閉塞性睡眠時無呼吸で術後転帰の対応コホート研究: 術前の診断と治療は合併症を予防できか?

A Matched Cohort Study of Postoperative Outcomes in Obstructive Sleep Apnea: Could Preoperative Diagnosis and Treatment Prevent Complications?
Anesthesiology: October 2014 - Volume 121 - Issue 4 - p 707-718 doi: 10.1097/ALN.0000000000000407

・閉塞性睡眠時無呼吸(OSA)は、術後合併症のリスク増加と関連している。著者らは、術前診断と持続的気道陽圧治療の処方は、これらのリスクを低下させるかどうかを調べた。

・睡眠ポリグラフデータと Manitoban 健康管理データ(1987 年から 2008 年)の対応させたコホート分析である。新たな OSA 診断の際にポリグラフと CPAP 処方を行う 5 年前まで(未診断 OSA、n=1571)と、その後(診断済み OSA、n=2640)の成人 OSA 患者の術後転帰を、睡眠時無呼吸を有するリスクの低い対照群(n=16277)と比較した。対照群は、正確な術式、適用、おおよその手術日付で一致させた。睡眠時無呼吸を治療するために使用される術式は除外した。経過追跡は、少なくとも術後 7日間であった。
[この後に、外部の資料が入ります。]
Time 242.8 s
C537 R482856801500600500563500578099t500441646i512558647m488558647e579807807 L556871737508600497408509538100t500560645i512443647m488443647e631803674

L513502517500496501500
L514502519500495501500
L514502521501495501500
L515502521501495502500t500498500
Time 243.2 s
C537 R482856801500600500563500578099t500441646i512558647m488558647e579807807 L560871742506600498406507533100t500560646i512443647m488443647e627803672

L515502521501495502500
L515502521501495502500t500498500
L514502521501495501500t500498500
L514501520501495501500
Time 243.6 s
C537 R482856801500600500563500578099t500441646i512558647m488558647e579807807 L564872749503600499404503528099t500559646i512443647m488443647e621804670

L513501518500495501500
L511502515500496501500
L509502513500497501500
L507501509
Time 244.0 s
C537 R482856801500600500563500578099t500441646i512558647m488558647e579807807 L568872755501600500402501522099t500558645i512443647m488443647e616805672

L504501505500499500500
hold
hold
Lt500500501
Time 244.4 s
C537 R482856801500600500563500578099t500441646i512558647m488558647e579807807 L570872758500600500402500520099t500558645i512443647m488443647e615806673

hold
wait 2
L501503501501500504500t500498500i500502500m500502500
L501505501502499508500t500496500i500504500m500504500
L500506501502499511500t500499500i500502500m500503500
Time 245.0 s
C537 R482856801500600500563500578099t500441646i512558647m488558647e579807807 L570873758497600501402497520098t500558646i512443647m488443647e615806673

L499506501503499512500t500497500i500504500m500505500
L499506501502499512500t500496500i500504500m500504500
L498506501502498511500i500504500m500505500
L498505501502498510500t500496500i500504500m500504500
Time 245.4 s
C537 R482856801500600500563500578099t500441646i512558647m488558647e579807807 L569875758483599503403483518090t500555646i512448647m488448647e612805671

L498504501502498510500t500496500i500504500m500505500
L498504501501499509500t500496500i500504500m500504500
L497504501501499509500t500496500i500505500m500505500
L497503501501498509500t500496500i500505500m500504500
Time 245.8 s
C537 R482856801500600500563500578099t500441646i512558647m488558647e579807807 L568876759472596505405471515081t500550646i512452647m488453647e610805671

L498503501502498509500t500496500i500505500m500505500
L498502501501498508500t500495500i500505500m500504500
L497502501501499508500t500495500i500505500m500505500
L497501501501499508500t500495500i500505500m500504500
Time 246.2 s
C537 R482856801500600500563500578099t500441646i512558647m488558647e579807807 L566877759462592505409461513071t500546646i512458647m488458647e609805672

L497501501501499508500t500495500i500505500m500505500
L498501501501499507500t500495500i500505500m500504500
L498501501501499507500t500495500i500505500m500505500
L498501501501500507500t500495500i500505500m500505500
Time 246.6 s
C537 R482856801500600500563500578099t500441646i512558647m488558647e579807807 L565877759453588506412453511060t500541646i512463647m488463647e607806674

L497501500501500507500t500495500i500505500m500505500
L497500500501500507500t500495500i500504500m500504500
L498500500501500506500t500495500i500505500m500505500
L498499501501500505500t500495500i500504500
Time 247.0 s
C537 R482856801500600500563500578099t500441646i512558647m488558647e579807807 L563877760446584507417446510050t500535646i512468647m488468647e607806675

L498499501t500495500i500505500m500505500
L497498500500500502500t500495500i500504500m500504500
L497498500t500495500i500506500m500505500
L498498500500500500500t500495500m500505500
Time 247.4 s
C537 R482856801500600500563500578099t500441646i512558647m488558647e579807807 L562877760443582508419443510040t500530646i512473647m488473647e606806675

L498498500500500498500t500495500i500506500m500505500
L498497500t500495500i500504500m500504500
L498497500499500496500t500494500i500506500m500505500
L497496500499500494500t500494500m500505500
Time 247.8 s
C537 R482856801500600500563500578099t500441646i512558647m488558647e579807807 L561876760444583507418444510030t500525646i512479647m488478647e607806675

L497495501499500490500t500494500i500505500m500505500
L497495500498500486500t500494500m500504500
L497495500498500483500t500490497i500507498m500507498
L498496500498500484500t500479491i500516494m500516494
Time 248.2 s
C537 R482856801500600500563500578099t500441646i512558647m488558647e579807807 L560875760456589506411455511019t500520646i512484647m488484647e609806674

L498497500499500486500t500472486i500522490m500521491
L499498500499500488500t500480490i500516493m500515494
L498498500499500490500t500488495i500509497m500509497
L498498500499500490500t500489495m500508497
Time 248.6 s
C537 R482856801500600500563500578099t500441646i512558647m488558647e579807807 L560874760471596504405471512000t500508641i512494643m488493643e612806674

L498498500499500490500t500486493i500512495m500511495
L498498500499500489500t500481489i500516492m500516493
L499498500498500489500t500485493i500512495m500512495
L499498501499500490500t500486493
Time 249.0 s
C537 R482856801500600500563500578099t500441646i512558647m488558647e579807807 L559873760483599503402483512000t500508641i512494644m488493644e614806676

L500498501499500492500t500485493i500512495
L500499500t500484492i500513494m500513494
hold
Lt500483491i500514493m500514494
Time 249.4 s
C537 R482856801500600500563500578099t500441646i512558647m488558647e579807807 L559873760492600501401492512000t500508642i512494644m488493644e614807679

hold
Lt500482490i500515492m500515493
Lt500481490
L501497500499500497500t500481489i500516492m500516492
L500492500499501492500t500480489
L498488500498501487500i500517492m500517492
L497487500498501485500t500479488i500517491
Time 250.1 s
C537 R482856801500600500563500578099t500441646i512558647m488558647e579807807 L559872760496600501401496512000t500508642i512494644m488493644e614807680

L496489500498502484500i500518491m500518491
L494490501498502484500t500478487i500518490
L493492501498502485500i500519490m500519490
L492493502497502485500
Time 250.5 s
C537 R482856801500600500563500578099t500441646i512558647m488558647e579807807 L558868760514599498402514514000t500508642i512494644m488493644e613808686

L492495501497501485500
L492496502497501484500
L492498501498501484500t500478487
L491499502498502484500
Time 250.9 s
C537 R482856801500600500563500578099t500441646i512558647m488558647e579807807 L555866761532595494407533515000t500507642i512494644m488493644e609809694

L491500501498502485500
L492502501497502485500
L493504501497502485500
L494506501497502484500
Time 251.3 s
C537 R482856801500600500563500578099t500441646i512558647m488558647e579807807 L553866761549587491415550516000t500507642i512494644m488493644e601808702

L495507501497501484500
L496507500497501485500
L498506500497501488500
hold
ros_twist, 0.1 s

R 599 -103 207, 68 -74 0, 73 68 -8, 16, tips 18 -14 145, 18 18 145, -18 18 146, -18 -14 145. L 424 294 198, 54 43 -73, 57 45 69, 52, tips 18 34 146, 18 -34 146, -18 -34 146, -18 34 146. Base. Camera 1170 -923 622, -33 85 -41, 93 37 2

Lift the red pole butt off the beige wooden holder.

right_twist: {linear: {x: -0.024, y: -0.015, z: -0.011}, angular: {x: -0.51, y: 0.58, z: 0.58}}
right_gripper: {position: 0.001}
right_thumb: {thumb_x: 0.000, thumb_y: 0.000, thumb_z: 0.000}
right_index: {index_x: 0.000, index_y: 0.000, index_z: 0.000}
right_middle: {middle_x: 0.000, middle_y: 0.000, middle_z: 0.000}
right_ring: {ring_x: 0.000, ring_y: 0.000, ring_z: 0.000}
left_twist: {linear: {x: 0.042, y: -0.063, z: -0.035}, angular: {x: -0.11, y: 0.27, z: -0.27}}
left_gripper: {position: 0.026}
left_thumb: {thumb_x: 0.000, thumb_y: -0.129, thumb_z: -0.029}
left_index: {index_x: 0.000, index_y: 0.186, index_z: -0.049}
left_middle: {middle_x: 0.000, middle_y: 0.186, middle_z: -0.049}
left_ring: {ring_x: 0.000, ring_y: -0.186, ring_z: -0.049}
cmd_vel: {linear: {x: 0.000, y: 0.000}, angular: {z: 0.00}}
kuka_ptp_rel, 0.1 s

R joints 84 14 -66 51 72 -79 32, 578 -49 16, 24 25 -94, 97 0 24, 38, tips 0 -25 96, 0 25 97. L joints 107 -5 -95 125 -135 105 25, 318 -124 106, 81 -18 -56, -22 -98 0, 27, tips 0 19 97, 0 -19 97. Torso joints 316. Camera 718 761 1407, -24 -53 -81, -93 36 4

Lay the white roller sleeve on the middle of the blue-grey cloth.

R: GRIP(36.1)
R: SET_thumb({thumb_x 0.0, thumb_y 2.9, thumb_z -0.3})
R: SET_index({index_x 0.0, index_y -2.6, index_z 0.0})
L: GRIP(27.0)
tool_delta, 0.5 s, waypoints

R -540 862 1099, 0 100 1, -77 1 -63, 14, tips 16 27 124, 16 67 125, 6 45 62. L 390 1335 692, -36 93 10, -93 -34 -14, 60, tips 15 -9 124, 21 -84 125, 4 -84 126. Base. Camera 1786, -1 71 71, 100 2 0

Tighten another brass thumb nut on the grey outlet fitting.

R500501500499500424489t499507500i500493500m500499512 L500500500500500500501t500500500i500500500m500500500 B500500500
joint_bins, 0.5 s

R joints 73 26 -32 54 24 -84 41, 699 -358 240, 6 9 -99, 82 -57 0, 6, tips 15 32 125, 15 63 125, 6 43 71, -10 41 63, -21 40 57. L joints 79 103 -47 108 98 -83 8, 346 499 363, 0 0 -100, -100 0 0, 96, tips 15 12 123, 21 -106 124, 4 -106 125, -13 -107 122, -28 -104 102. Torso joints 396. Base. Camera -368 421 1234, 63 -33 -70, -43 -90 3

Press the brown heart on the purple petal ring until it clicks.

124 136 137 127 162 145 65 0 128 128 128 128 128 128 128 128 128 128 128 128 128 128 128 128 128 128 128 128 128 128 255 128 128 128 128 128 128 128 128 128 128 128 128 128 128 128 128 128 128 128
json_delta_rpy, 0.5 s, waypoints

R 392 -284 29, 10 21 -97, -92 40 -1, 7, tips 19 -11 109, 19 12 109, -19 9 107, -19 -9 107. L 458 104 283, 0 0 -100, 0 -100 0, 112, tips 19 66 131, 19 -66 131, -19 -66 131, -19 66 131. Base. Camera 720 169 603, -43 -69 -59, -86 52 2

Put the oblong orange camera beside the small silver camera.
結果は、対照群に対する OSA 群か、あるいは 亜群のオッズ比(95%CI)として報告された。

・多変量解析では、呼吸器合併症のリスクは、未診断群と診断済み群の両群で、同様に増加した(2.08[1.35-3.19]、P<0.001)。心血管系合併症、主に心停止とショックのリスクは未診断 OSA 群(2.20[1.16-4.17]、P=0.02)と診断済み OSA 群(0.75[0.43-1.28]、P=0.29)との間で有意差があった。両方の結果にとって、OSA 重症度、手術術式、年齢、他の併存疾患もまた、重要なリスク修飾因子であった。

・OSA の診断と CPAP の処方は、術後の心血管系合併症の減少と関連していた。データには限界があるものの、これらの結果は、OSA 患者の 周術期 CPAP 治療の大規模有効性試験を正当化し情報提供するのに使用できるであろう。